I can’t say that I remember the armorial cartouches that Scout catalogues. It’s possible that they were hidden prior to the 1992 restoration. But the “First Class” and “Cabin Class” porticoes were and are elegant reminders of the bygone era of Transatlantic steamer travel. (As I understood it, the ground-floor booking offices were operated by the United States Lines, for which my father served as an assistant bursar one summer in the Thirties. He got the job, I should think, because his father, a judge in the building just across Bowling Green — the Customs Court — was essentially a very connected politician.) Just up the street, at 25 Broadway, the grand Cunard Line booking office can still be visited, although it has come down in the world: it’s a Post Office.

§ Nones. The president’s visit to Ankara and Istanbul was probably the most substantive encounter of his European trip; Mr Aydintasbas’s essay suggests how vital it was to Turks themselves.

Mr. Obama’s visit to Ankara was a carefully calibrated series of messages and symbolic gestures that spoke to Turkey’s different segments. He met with the government leadership as well as opposition leaders from secular, nationalist and Kurdish parties. He pledged to support “Ataturk’s vision of Turkey as a modern and prosperous democracy,” as he wrote in the guestbook at the mausoleum of the founder of secular Turkey.

In our eternal identity crisis, we Turks have lately been thinking only in opposites — that you are either secular or religious, Kurd or Turk, European or Middle Eastern. It took a young foreign leader on his first visit here to remind us that we are all of those things, and much more.

That last bit sounds very familiar.

§ Vespers. Since the Press is, for all intents and purposes, a charity, workers argue that charity begins on the shop floor.

They say their arguments were sympathetically received and that this has led to a change in tack from the former accountant and current chief executive of the press, Stephen Bourne and his fellow-managers.

Tomorrow, Unite is set to meet CUP management again, amid mounting hope that at least half of the jobs threatened by the restructuring will be saved in what looks like a U-turn by the publishers.

But the management is more cautious. Peter Davison, CUP’s corporate affairs director, confirms that the company is trying to soften the blow in a harsh employment environment but says structural change in the printing industry has swept away pretty much every lithographic printing company in the high-cost south of England.

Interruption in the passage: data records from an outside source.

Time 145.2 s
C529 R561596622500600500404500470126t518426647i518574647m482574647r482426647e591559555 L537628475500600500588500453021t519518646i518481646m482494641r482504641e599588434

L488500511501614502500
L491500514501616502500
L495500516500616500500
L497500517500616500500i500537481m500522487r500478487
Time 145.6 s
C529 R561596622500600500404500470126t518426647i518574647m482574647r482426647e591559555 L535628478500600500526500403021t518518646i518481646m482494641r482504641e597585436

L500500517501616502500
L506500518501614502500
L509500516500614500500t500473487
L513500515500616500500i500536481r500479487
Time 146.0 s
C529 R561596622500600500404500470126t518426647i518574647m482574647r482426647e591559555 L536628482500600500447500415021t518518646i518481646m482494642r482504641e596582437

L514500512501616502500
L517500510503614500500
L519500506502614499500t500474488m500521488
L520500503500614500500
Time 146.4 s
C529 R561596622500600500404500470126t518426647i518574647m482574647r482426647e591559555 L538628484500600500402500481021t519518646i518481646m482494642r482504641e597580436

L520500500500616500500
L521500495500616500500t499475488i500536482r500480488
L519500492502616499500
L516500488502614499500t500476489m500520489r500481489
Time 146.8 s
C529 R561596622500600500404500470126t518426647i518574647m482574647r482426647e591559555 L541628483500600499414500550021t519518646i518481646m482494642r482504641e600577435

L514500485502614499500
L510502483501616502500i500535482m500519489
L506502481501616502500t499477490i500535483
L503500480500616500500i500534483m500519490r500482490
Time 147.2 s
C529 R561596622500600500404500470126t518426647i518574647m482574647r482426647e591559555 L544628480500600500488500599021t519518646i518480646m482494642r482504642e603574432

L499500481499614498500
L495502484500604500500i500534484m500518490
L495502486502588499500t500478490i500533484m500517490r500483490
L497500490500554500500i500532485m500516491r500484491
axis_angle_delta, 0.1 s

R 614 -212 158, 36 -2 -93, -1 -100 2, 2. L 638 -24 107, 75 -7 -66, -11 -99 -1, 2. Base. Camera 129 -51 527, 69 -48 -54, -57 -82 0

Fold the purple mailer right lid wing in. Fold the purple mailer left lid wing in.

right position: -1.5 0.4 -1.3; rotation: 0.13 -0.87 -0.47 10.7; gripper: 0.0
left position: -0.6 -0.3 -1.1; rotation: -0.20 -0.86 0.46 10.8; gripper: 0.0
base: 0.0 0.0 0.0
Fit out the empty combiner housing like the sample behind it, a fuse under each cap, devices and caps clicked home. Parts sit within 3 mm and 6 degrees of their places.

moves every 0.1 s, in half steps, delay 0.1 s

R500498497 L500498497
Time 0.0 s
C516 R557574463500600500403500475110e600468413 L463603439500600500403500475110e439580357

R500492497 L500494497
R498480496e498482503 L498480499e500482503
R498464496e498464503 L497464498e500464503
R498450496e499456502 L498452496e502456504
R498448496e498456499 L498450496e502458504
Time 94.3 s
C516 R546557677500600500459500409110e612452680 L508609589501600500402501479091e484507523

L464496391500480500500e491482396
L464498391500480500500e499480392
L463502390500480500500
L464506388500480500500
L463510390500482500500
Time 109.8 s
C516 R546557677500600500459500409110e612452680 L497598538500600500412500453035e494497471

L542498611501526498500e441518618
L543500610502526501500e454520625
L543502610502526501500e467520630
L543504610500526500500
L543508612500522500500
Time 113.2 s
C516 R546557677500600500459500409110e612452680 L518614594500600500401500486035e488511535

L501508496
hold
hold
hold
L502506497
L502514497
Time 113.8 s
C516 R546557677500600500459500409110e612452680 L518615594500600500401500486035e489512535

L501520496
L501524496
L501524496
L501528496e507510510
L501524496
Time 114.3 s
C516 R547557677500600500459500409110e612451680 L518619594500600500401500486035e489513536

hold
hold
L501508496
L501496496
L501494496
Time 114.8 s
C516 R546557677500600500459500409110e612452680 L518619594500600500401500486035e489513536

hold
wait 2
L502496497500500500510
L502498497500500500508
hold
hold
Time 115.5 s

§ Compline. I wish that marriage were gender-blind throughout the land. I don’t mention the issue very often, because I don’t see anything to discuss; dismantling the patriarchy is almost entirely a matter of waiting for its wrong-headed upholders to change their minds or, more likely, to die off.

I’ve believed, ever since the Sixties, that activism outside the legislature is never genuinely effective; it only sometimes appears to be when it is in fact no longer necessary. I acknowledge that this is arguably a self-serving rationalization of my horror of collective action. As I always say, two’s company; three is a performance.